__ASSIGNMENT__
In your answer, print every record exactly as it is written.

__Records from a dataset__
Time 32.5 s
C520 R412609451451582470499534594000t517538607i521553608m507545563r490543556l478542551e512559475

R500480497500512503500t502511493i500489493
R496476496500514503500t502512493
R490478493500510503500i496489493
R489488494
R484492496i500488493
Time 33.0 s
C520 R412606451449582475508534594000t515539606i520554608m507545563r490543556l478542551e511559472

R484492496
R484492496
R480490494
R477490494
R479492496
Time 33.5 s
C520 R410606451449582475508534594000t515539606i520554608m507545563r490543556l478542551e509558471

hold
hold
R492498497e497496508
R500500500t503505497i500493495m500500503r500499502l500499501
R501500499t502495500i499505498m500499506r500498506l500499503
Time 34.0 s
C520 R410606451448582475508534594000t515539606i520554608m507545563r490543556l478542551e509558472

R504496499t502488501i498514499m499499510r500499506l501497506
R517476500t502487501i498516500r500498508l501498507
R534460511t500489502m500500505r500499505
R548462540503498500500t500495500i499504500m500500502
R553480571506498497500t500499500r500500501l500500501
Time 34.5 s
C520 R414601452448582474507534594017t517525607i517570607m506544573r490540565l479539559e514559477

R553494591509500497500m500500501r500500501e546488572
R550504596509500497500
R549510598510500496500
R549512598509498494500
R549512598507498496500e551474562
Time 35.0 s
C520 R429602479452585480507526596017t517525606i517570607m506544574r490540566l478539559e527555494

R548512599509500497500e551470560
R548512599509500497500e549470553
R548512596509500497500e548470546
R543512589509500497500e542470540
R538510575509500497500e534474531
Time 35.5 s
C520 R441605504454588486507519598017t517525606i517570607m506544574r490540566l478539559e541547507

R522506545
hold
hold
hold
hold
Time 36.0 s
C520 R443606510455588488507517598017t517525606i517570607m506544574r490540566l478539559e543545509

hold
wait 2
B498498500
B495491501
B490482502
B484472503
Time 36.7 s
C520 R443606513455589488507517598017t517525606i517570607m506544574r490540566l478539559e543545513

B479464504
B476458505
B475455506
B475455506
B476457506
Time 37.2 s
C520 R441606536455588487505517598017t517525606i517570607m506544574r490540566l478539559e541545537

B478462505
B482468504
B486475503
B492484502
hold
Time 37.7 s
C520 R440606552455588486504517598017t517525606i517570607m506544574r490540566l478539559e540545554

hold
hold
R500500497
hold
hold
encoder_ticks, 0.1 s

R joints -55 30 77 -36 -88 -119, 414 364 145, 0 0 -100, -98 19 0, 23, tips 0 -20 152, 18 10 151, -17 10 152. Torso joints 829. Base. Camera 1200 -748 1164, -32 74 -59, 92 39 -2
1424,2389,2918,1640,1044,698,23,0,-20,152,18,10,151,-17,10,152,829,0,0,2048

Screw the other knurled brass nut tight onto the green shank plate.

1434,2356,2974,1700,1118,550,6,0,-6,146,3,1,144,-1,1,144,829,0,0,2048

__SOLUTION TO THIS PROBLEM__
Time 32.5 s
C520 R412609451451582470499534594000t517538607i521553608m507545563r490543556l478542551e512559475

R500480497500512503500t502511493i500489493
R496476496500514503500t502512493
R490478493500510503500i496489493
R489488494
R484492496i500488493
Time 33.0 s
C520 R412606451449582475508534594000t515539606i520554608m507545563r490543556l478542551e511559472

R484492496
R484492496
R480490494
R477490494
R479492496
Time 33.5 s
C520 R410606451449582475508534594000t515539606i520554608m507545563r490543556l478542551e509558471

hold
hold
R492498497e497496508
R500500500t503505497i500493495m500500503r500499502l500499501
R501500499t502495500i499505498m500499506r500498506l500499503
Time 34.0 s
C520 R410606451448582475508534594000t515539606i520554608m507545563r490543556l478542551e509558472

R504496499t502488501i498514499m499499510r500499506l501497506
R517476500t502487501i498516500r500498508l501498507
R534460511t500489502m500500505r500499505
R548462540503498500500t500495500i499504500m500500502
R553480571506498497500t500499500r500500501l500500501
Time 34.5 s
C520 R414601452448582474507534594017t517525607i517570607m506544573r490540565l479539559e514559477

R553494591509500497500m500500501r500500501e546488572
R550504596509500497500
R549510598510500496500
R549512598509498494500
R549512598507498496500e551474562
Time 35.0 s
C520 R429602479452585480507526596017t517525606i517570607m506544574r490540566l478539559e527555494

R548512599509500497500e551470560
R548512599509500497500e549470553
R548512596509500497500e548470546
R543512589509500497500e542470540
R538510575509500497500e534474531
Time 35.5 s
C520 R441605504454588486507519598017t517525606i517570607m506544574r490540566l478539559e541547507

R522506545
hold
hold
hold
hold
Time 36.0 s
C520 R443606510455588488507517598017t517525606i517570607m506544574r490540566l478539559e543545509

hold
wait 2
B498498500
B495491501
B490482502
B484472503
Time 36.7 s
C520 R443606513455589488507517598017t517525606i517570607m506544574r490540566l478539559e543545513

B479464504
B476458505
B475455506
B475455506
B476457506
Time 37.2 s
C520 R441606536455588487505517598017t517525606i517570607m506544574r490540566l478539559e541545537

B478462505
B482468504
B486475503
B492484502
hold
Time 37.7 s
C520 R440606552455588486504517598017t517525606i517570607m506544574r490540566l478539559e540545554

hold
hold
R500500497
hold
hold
encoder_ticks, 0.1 s

R joints -55 30 77 -36 -88 -119, 414 364 145, 0 0 -100, -98 19 0, 23, tips 0 -20 152, 18 10 151, -17 10 152. Torso joints 829. Base. Camera 1200 -748 1164, -32 74 -59, 92 39 -2
1424,2389,2918,1640,1044,698,23,0,-20,152,18,10,151,-17,10,152,829,0,0,2048

Screw the other knurled brass nut tight onto the green shank plate.

1434,2356,2974,1700,1118,550,6,0,-6,146,3,1,144,-1,1,144,829,0,0,2048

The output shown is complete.